The intersection of money and politics is always a potentially treacherous one. Politicians do have a legitimate need to raise money for their campaigns. They hold fundraisers and accept support from interested individuals who would like to see them act in a certain way, and they regularly take actions that are favored by those who support them. That is indeed politics as usual, and politicians behaving that way have nothing to fear from the McDonnell case.
The sleight-of-hand in McDonnell’s argument is his attempted lumping of Williams in with ordinary donors and supporters. Attending a fundraiser, hearing from constituents, and later taking steps favored by those constituents and donors is indeed what politicians do. Having someone secretly pay for your daughter’s wedding caterer, give you a Rolex and expensive vacations, or give you secret, no-paperwork “loans” – and agreeing to do political favors in exchange — most decidedly is not.

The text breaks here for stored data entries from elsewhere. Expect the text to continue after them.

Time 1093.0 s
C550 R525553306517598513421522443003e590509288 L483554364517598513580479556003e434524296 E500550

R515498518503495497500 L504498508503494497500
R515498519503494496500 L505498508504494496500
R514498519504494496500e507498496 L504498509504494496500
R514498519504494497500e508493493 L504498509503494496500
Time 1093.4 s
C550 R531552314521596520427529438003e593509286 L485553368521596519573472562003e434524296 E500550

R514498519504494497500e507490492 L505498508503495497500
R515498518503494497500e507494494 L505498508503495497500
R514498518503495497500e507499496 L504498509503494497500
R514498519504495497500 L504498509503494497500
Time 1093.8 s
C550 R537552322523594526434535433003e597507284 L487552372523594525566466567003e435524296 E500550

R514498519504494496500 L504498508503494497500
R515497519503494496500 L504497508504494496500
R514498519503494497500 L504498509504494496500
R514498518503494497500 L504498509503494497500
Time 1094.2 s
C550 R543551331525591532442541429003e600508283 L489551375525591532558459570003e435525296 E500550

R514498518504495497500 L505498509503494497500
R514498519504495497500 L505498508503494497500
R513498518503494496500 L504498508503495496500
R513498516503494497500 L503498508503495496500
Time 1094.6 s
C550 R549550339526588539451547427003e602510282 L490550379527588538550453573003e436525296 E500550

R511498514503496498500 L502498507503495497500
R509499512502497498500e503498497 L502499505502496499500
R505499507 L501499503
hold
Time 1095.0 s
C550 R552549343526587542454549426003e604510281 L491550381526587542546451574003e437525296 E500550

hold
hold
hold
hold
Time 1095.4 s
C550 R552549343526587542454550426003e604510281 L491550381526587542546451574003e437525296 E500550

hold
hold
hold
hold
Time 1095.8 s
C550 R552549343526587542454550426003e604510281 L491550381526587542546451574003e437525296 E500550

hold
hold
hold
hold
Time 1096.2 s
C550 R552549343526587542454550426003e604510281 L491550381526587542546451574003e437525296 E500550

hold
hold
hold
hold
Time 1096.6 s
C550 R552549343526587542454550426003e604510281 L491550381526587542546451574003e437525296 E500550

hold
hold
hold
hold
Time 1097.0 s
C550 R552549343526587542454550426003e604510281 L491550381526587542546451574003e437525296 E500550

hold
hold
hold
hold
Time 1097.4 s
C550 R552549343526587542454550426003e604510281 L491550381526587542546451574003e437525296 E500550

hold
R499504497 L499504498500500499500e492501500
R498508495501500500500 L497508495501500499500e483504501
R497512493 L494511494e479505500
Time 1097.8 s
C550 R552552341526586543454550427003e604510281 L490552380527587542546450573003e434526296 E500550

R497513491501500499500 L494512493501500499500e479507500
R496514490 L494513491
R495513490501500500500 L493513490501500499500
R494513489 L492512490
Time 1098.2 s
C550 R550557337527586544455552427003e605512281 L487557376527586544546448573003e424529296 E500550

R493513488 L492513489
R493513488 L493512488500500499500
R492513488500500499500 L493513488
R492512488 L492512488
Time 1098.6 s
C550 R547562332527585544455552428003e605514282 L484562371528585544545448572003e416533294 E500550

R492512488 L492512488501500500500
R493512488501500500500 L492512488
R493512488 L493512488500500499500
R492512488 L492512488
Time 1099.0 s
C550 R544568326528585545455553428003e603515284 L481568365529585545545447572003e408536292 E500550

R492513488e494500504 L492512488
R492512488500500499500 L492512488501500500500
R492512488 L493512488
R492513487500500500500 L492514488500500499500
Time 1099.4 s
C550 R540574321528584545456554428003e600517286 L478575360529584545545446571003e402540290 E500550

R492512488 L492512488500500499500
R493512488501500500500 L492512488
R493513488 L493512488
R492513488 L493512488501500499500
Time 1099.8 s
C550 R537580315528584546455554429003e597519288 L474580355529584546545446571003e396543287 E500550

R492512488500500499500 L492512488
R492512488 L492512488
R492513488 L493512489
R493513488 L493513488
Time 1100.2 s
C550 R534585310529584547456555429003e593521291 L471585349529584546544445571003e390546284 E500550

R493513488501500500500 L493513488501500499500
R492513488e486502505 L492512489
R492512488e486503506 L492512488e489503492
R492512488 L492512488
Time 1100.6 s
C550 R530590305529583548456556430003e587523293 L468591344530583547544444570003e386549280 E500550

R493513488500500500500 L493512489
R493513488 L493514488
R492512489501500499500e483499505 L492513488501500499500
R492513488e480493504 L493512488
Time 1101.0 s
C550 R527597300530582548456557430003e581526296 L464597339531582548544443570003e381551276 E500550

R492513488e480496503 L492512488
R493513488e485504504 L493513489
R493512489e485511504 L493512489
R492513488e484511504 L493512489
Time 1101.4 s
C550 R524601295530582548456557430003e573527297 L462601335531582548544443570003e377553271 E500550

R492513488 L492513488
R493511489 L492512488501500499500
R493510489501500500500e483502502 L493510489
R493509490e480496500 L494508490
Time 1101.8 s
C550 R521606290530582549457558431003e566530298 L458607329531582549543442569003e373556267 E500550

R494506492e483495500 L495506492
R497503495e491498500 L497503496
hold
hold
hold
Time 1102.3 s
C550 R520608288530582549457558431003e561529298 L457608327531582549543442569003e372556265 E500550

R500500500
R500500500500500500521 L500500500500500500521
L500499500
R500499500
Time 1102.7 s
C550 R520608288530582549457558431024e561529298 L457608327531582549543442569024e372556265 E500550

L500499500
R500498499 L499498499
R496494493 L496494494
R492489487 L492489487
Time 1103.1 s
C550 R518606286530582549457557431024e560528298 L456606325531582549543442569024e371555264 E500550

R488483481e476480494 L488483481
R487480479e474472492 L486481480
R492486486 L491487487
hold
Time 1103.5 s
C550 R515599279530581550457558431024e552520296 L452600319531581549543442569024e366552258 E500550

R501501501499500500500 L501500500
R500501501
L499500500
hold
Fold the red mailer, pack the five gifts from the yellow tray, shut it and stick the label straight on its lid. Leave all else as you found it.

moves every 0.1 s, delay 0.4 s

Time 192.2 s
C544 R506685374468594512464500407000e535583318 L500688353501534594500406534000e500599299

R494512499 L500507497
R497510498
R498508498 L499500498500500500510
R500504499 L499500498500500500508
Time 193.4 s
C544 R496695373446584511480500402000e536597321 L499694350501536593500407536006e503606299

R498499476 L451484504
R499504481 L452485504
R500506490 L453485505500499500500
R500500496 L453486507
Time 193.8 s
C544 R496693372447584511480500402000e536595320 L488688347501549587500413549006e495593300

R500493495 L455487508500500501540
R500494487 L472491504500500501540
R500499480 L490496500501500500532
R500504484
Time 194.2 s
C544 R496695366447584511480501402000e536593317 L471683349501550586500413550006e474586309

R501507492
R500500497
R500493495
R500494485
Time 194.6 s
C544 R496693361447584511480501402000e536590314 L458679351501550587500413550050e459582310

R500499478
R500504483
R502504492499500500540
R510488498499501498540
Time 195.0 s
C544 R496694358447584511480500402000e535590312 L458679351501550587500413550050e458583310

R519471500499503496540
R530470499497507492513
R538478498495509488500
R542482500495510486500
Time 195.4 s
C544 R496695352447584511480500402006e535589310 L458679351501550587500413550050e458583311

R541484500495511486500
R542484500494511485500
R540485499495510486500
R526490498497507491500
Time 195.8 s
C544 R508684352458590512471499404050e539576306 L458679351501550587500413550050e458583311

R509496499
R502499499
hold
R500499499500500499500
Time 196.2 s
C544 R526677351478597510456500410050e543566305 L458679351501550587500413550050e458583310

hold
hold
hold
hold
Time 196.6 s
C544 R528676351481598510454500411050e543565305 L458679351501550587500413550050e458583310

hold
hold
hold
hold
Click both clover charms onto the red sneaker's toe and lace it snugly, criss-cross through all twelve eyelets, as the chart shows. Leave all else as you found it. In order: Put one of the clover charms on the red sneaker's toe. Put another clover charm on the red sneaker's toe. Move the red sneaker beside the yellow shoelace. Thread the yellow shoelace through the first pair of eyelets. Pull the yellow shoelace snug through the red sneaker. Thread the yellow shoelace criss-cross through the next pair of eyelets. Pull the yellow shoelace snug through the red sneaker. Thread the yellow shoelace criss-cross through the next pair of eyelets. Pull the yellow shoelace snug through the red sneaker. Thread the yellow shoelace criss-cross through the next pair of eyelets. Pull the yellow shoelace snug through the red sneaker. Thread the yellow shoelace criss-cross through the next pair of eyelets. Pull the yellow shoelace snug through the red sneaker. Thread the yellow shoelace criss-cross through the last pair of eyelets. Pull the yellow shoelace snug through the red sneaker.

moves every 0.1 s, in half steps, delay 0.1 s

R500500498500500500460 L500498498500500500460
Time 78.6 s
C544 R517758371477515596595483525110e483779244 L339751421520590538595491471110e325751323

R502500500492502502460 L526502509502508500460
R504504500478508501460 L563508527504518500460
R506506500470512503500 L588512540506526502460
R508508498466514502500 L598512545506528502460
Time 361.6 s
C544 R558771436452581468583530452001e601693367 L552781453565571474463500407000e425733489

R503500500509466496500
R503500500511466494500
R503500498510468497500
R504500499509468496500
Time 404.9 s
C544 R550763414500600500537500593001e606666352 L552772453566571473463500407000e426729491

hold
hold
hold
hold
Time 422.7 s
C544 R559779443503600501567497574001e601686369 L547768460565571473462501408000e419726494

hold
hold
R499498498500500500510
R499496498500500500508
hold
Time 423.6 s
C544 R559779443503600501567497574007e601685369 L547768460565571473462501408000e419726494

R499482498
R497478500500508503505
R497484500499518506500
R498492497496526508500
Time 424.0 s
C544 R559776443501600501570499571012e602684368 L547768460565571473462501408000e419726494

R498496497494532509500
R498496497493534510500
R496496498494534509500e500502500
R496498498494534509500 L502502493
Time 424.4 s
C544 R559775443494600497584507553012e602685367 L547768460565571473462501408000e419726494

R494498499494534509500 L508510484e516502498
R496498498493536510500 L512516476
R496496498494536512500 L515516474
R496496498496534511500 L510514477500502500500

Legal campaign contributions are within established limits and are reported so the public may see where a politician’s support is coming from. Such contributions generally are not considered corrupt, even when the politician acts in a way favored by those donors. As long as we have privately financed campaigns, these types of relationships between politicians and their supporters are inevitable. Sunlight – in the form of disclosure of the contributions – is supposed to act as the disinfectant to prevent secret and undue influence.
(Of course, the post-Citizens United presence of super-PACs and other organizations that can spend unlimited amounts on behalf of a candidate raises a whole host of other issues, but that’s beyond my scope here.)
It’s possible for campaign contributions alone to form the basis of a bribery charge, but it’s very rare. There must be an explicit deal in which the politician agrees to take a specific action in direct exchange for the contribution. Absent such an agreement, lawful campaign contributions have almost a presumption of legitimacy – despite the reality that we all believe politicians ultimately may be influenced to some degree by those contributions.
But Jonnie Williams was not just another donor or supporter. He was not holding fundraisers for McDonnell or “bundling” publicly reported campaign contributions. He provided the McDonnells with $170,000 in secret, off-the-books gifts. Likening these secret payoffs to routine political support is disingenuous at best.
What’s more, the jury instructions in the McDonnell case required the jury to find quid pro quo corruption. Merely accepting the gifts was not enough; the jury was told they had to find an agreement by McDonnell that his official actions would be influenced in exchange for the gifts.
Despite his protestations, McDonnell was not convicted for extending routine political courtesies to a “supporter.” He was found guilty of agreeing to sell the power and influence of his office in exchange for undisclosed gifts that effectively doubled his annual salary as governor. That is not politics as usual.
Politicians are free to trade political favors but they can’t agree to sell the exercise of their powers to the highest bidder. They are free to take steps to benefit their supporters, but not to enter into secret deals to act in direct exchange for valuable gifts. The line between politics as usual and political corruption may not always be crystal clear, but there’s little doubt that the actions of these former governors fell on the wrong side of that line.